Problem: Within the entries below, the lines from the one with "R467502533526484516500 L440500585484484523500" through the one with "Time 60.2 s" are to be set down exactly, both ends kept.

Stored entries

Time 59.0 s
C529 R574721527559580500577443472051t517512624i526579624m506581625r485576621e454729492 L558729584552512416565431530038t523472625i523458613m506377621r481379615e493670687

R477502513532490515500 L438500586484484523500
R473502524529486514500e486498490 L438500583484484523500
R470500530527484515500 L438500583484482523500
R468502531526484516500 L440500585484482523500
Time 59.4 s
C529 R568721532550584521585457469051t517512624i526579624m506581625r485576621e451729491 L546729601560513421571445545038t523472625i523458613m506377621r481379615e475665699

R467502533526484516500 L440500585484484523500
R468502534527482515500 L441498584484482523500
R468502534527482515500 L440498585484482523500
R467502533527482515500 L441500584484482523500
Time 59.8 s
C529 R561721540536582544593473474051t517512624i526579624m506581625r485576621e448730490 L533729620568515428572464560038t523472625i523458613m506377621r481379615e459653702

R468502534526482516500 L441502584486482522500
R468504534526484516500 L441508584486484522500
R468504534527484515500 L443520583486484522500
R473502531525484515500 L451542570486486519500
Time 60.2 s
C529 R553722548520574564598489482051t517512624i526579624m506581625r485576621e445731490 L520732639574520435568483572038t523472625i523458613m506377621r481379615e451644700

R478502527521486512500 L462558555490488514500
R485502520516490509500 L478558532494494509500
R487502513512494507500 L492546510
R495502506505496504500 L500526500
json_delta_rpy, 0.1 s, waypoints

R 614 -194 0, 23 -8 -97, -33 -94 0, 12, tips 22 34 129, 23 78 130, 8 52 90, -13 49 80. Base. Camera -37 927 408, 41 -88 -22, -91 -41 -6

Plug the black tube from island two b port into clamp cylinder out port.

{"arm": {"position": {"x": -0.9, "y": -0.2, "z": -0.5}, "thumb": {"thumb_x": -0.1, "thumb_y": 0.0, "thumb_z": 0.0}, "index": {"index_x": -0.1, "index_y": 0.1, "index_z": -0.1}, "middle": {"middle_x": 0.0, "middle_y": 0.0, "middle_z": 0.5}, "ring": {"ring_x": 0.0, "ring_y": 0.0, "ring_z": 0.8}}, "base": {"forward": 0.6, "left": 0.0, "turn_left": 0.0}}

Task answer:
R467502533526484516500 L440500585484484523500
R468502534527482515500 L441498584484482523500
R468502534527482515500 L440498585484482523500
R467502533527482515500 L441500584484482523500
Time 59.8 s
C529 R561721540536582544593473474051t517512624i526579624m506581625r485576621e448730490 L533729620568515428572464560038t523472625i523458613m506377621r481379615e459653702

R468502534526482516500 L441502584486482522500
R468504534526484516500 L441508584486484522500
R468504534527484515500 L443520583486484522500
R473502531525484515500 L451542570486486519500
Time 60.2 s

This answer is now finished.